February 2016

Joseph Smith’s ‘fiery flying serpents’ error.

As every student of the Book of Mormon knows, 2 Nephi 24 is a direct and exact copy (among twenty-one chapters of Isaiah, copied complete with translation errors and Middle English words inserted into the text), of Isaiah 14, as it appears in the Bible (KJV). Joseph Smith has Nephi include Isaiah’s words: “Rejoice not thou, whole Palestina, because the rod of him that smote thee is broken; for out of the serpent’s root shall come forth a cockatrice, and his fruit shall be a fiery flying serpent.” (v.29, italics added). (Claimed to have been recorded by Nephi, about 559–545 BCE).

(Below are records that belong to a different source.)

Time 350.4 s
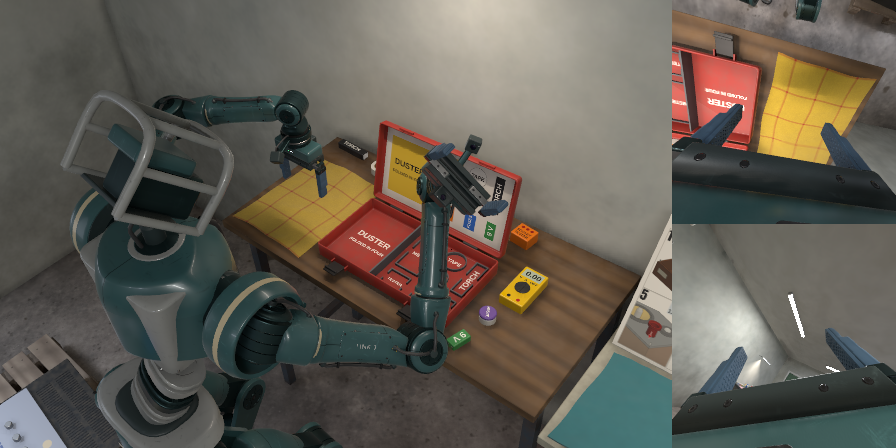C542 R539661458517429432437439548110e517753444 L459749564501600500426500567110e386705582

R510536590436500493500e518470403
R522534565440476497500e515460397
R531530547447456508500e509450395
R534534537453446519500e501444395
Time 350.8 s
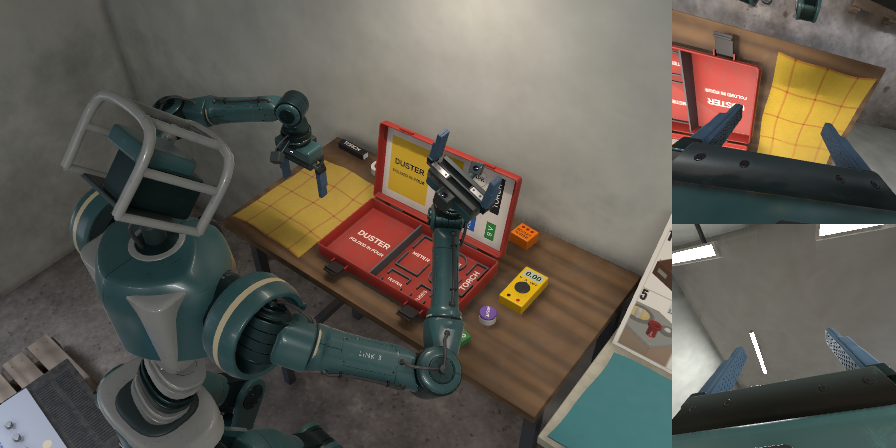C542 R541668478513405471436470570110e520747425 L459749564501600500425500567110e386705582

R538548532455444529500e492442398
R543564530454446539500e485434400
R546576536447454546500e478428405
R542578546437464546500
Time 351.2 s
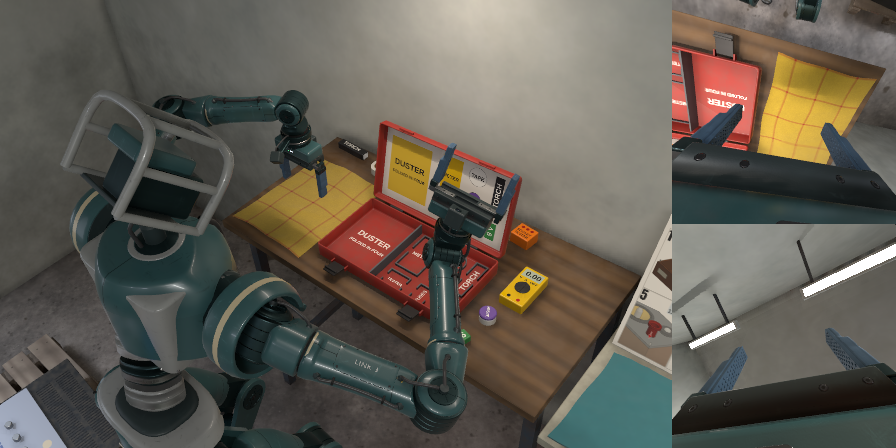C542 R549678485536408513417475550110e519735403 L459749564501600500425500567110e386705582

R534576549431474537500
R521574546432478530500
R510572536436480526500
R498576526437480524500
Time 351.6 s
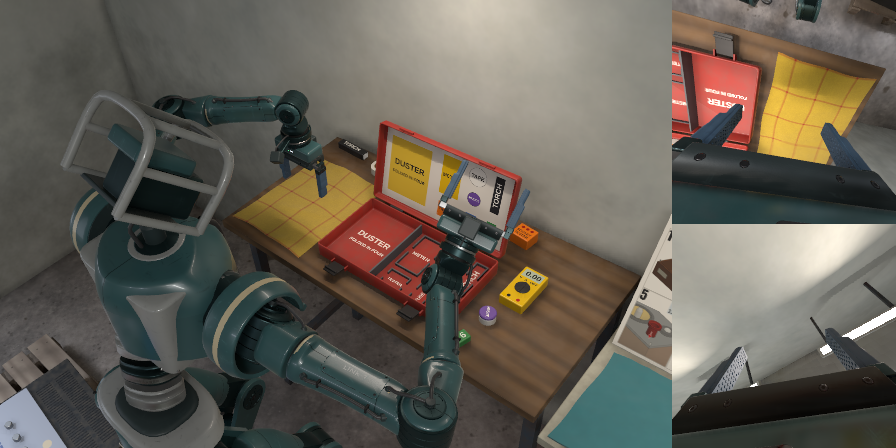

Isaiah also mentions a fiery flying serpent in Isaiah 30:6. “The burden of the beasts of the south: into the land of trouble and anguish, from whence come the young and old lion, the viper and fiery flying serpent, they will carry their riches upon the shoulders of young asses, and their treasures upon the bunches of camels, to a people that shall not profit them.” This chapter was not copied into the Book of Mormon. Note that Isaiah’s use of the term is clearly figurative.

The following, relating to an incident involving Israelites in the wilderness, is claimed to have been written some forty years earlier by Nephi (about 592–591 B.C). “And he did straiten them in the wilderness with his rod; for they hardened their hearts, even as ye have; and the Lord straitened them because of their iniquity. He sent fiery flying serpents among them; and after they were bitten he prepared a way that they might be healed; and the labor which they had to perform was to look; and because of the simpleness of the way, or the easiness of it, there were many who perished.” (1 Nephi 17:41. Italics added).

Joseph Smith had obviously already read, and later used, several chapters of Isaiah in his Book of Mormon, but he muddled the text when having Nephi mention the wilderness experience. Isaiah’s fiery flying serpents were not real but the Lord’s serpents were (supposedly) actual – and not once did God claim they could fly.

Deuteronomy 8:15 reviews the claimed original occurrence: “Who led thee through that great and terrible wilderness, wherein were fiery serpents, and scorpions, and drought, where there was no water; who brought thee forth water out of the rock of flint.”

The record of the actual event reads thus in Numbers 21:6 & 8. “And the Lord sent fiery serpents among the people, and they bit the people; and much people of Israel died. …And the Lord said unto Moses, Make thee a fiery serpent, and set it upon a pole: and it shall come to pass, that every one that is bitten, when he looketh upon it, shall live.” God’s fiery serpents did not fly.

The ‘wilderness years’ were around 1459-1419 BCE. Isaiah lived circa 690 BCE. Nephi’s words were supposedly recorded about a hundred years after Isaiah wrote them. The usual question asked is of course: how could Smith ever have translated Isaiah from Nephi’s writings through his hat and come up with the KJV of it? Of course, he couldn’t, and didn’t; he just concocted (in this case, simply copied) everything. However, it is likewise apparent that he often got things entirely wrong, and here, ‘flying’ snakes are yet another classic example of a Smith error.

It is of course a huge mistake and further evidence of Smith’s hoax. The faithful will no doubt claim ‘flying’ to be additional information of the revelatory kind, as delusion knows no bounds. Once you choose to believe something to be the case, the brain will automatically block the truth for you. To realise the delusion, you must be brave enough to question and then only accept verified evidence in support of any and every claim. You cannot have faith in fiction.